Indeed, partitions of $$n$$ (into equal or different non-zero parts) are in bijection with sequences of non-negative integers $$(\beta_1,\cdots,\beta_n)$$, satisfying $$\sum_{i}i\beta_i= n.$$ This gives the interpretation of each $$\beta_i$$ as the number of parts of size equal to $$i$$ (it can, of course, be zero). Moreover $$\sum_{i}\beta_i$$ becomes now the total number of parts of the partition (usually called the length of the partition).

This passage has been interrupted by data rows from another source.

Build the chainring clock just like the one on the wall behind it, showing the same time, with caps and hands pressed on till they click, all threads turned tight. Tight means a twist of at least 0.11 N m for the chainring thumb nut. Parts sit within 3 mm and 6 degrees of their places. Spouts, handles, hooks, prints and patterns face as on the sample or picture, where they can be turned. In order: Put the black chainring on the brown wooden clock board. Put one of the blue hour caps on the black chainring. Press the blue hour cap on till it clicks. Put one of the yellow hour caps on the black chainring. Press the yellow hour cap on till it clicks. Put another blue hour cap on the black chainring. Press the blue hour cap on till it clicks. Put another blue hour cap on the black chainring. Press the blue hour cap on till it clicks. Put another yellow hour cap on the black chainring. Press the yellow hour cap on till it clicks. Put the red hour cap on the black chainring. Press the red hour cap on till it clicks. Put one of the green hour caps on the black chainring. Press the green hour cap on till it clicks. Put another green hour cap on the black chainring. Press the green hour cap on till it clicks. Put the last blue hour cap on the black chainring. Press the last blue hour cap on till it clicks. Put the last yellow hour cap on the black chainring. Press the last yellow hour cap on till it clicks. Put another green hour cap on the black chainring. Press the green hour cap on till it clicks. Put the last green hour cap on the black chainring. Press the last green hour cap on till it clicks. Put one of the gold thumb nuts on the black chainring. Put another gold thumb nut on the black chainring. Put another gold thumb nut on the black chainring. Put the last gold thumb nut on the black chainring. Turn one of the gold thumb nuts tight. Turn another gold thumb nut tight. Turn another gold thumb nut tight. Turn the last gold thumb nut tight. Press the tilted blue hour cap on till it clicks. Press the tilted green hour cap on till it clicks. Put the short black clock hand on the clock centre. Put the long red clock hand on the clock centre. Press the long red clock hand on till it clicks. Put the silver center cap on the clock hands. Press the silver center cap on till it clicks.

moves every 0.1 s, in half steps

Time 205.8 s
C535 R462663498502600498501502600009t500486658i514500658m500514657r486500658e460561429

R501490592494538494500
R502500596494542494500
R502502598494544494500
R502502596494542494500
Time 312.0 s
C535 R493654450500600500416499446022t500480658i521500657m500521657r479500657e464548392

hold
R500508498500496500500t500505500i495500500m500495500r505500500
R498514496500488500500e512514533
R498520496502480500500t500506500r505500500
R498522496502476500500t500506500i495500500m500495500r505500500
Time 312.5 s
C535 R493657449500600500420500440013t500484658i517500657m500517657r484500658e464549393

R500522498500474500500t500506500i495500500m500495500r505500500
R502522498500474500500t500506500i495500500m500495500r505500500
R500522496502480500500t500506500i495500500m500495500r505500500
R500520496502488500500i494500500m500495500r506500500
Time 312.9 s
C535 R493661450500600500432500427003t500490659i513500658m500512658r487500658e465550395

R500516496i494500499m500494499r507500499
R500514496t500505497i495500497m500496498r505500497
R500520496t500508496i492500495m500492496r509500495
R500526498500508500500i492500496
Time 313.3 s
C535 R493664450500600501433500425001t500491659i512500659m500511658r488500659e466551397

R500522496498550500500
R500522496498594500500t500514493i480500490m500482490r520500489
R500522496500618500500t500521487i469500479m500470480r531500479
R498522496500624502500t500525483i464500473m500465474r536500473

Then, the formula for the coefficients $$b_n$$ of $$F^{-1}$$ is: $$b_n = \sum_{\beta=(\beta_i)\in P_n} (-1)^{|\beta|} |\beta| ! \prod_{i=1}^n \frac{a_i^{\beta_i}}{\beta_i !}$$

where $$P_n$$ denotes the finite set of all partitions of $$n$$, and $$|\beta|$$ is the length of the partition $$\beta = (\beta_1,\cdots,\beta_n)\in P_n$$

Wronski's formula can be derived from the formula $$$$\label{Sitnik-Bourbaki}\tag{2} \frac{\textrm{d}^k}{\textrm{d}z^k}\biggl(\frac{u}{v}\biggr) =\frac{(-1)^k}{v^{k+1}} \begin{vmatrix} u & v & 0 & \dotsm & 0\\ u' & v' & v & \dotsm & 0\\ u'' & v'' & 2v' & \dotsm & 0\\ \dotsm & \dotsm & \dotsm & \ddots & \dotsm\\ u^{(k-1)} & v^{(k-1)} & \binom{k-1}1v^{(k-2)} & \dots & v\\ u^{(k)} & v^{(k)} & \binom{k}1v^{(k-1)} & \dots & \binom{k}{k-1}v' \end{vmatrix},$$$$ where $$u=u(z)$$ and $$v=v(z)\ne0$$ are differentiable functions. For more details, please refer to Section 5 in the paper [1] below. So the formula \eqref{Sitnik-Bourbaki} is also an answer to this question.